Question

what is the largest function value of f(x) = -x^2+4?

Answer 1

hint: look at the y coordinate of the vertex

Answer 2

how is it sir, i dont know how to solve?

Answer 3

do you know how to graph?

Answer 4

I would use a graphing tool like desmos

https://www.desmos.com/calculator

Answer 5

yes sir

Answer 6

how to solve this one sir, please help me?

Answer 7

ok graph it and see where the peak point is

Answer 8

type in `-x^2+4`

Answer 9

the graph is on maximum pick sir

Answer 10

because a is negative that is why the graph is downward

Answer 11

what's the highest point you see?

Answer 12

4 sir

Answer 13

(0,4) is the point, but y = 4 is the answer, yes

4 is the largest output possible

Answer 14

sir can you give me tips, how to analyze question easily?

Answer 15

you can think of y = -x^2 + 4 as y = -1(x-0)^2 + 4

then compare that to vertex form y = a(x-h)^2 + k

vertex = (h,k) = (0,4)

Answer 16

The general standard quadratic is the parabola shape. the equation of standard form is
y = ax^2 + bx + c

you were right with the first term, ax^2, and the sign determins if the parabola opens upwards or downwards in the y direction.

A parabola like this will have either a max value , or a min value depending which way it opens.
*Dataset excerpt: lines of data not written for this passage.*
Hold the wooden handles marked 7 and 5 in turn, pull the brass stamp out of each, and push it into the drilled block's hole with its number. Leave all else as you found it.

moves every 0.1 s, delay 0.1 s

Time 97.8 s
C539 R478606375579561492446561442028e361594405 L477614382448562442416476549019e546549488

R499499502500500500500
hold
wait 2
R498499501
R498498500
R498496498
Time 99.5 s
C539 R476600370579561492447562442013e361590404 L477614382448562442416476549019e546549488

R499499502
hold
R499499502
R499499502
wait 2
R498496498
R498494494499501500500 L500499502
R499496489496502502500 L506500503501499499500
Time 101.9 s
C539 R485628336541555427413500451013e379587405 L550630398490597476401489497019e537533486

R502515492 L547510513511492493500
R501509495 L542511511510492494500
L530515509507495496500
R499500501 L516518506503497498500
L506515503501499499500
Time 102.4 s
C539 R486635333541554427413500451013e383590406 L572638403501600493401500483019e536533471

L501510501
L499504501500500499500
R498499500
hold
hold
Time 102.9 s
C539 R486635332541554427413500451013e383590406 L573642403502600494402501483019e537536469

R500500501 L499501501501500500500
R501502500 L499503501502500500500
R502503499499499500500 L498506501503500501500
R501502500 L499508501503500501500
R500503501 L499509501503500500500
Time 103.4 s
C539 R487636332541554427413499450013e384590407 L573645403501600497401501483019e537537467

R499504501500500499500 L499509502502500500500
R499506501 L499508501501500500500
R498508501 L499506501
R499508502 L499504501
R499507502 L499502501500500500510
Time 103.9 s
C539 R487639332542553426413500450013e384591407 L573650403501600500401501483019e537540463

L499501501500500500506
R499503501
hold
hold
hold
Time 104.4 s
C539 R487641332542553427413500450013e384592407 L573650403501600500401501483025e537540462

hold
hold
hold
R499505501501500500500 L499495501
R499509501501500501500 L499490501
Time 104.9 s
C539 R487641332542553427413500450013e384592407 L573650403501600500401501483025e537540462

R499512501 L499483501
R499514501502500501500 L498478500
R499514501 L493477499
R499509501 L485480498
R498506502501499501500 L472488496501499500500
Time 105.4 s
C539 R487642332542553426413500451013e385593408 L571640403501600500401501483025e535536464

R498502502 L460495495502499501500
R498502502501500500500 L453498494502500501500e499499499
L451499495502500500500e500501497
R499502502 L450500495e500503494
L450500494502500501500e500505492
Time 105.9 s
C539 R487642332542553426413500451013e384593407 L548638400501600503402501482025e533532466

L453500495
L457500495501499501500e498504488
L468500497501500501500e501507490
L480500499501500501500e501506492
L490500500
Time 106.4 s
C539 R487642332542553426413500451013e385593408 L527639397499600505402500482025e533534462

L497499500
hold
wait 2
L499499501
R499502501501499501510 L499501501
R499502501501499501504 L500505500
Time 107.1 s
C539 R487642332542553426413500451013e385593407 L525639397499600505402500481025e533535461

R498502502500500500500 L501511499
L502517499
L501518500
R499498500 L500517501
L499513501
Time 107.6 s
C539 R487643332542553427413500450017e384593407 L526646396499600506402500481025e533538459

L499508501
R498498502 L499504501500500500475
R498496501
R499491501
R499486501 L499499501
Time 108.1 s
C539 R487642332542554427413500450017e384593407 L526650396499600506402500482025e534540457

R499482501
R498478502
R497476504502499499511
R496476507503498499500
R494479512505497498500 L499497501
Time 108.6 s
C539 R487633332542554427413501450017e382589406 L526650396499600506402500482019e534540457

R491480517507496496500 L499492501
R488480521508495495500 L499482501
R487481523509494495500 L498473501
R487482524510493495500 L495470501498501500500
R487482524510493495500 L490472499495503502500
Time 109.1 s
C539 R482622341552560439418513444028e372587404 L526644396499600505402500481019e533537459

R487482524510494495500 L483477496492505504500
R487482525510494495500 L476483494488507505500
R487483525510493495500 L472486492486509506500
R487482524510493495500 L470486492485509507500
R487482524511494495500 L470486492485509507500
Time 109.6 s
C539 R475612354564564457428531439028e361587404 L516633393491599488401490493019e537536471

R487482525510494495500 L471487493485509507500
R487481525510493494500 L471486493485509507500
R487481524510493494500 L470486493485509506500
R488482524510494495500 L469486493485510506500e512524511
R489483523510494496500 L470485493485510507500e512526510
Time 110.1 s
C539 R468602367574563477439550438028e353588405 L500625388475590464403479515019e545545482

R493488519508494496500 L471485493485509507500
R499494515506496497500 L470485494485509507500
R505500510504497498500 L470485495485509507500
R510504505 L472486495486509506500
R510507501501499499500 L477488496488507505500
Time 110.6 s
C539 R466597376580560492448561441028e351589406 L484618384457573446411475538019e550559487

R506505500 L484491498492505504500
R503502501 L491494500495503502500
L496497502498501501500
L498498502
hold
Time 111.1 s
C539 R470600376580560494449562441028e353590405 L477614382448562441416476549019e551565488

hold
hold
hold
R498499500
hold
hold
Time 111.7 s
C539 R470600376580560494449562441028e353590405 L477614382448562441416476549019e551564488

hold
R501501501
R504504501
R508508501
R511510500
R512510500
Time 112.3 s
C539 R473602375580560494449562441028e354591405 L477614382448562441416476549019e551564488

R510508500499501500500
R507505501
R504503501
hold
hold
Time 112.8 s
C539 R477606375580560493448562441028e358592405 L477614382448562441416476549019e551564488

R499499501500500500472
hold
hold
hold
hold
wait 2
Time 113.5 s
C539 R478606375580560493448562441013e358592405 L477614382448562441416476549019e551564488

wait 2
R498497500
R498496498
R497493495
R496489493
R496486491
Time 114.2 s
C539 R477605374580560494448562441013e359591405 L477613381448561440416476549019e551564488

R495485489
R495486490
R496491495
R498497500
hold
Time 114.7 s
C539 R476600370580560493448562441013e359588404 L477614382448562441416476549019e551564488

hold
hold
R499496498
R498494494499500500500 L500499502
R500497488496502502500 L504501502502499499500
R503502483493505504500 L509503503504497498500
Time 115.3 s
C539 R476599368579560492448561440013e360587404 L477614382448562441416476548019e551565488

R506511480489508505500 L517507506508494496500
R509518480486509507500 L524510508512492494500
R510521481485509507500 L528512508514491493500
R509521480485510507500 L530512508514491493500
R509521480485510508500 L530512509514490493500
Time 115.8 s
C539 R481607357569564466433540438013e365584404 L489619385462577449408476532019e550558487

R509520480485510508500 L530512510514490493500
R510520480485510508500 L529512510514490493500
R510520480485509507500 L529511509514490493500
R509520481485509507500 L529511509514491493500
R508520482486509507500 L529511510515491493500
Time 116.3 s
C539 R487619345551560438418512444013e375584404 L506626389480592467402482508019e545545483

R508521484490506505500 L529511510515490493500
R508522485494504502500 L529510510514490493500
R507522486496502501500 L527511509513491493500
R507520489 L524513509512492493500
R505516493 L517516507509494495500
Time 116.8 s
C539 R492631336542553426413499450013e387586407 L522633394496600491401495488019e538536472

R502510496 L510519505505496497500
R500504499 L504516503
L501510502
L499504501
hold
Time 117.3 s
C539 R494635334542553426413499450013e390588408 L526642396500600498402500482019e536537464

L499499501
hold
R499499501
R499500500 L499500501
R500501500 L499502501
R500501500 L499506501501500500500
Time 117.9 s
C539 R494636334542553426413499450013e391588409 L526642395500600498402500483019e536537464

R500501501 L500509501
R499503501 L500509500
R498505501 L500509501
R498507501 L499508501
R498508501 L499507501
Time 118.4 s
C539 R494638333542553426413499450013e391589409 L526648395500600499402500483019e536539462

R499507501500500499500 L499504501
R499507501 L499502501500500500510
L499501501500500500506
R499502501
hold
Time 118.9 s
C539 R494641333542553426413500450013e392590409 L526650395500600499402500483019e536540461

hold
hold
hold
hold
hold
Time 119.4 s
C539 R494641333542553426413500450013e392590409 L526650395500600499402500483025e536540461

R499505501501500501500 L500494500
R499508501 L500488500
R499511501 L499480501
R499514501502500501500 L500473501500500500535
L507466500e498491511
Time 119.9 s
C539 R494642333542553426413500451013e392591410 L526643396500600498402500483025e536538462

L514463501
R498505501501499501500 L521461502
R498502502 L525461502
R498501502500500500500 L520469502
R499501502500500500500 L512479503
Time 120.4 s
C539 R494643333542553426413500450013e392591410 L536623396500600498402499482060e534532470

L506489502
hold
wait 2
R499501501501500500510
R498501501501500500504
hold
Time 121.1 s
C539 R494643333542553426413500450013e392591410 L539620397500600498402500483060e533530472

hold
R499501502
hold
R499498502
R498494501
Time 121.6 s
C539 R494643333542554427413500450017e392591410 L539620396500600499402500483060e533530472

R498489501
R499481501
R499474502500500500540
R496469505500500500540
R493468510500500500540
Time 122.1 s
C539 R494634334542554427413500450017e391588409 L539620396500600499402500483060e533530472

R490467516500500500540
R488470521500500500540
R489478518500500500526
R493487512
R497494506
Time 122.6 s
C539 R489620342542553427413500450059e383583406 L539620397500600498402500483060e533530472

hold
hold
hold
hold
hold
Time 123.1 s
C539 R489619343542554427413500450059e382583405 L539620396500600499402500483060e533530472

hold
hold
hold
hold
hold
For this prob there is a negative -ax^2, and it opens downwards. So it goes downwards forever to infinity, and so no minimum value. The maximum value will be at the vertex of the parabola.

Answer 17

You have

\(f(x) = -x^2+4\),

and you want to find the maximum value of f(x).

Notice you have x^2. No matter what value you use for x, x^2 will always be non-negative.
x^2 will have a minimum value of zero. x^2 is zero or greater.

The expression has -x^2, so -x^2 will be non-positive.
The maximum value of -x^2 is zero. -x^2 will be zero or lower.
Since the maximum value of -x^2 is zero, the maximum value of -x^2 + 4 is 4.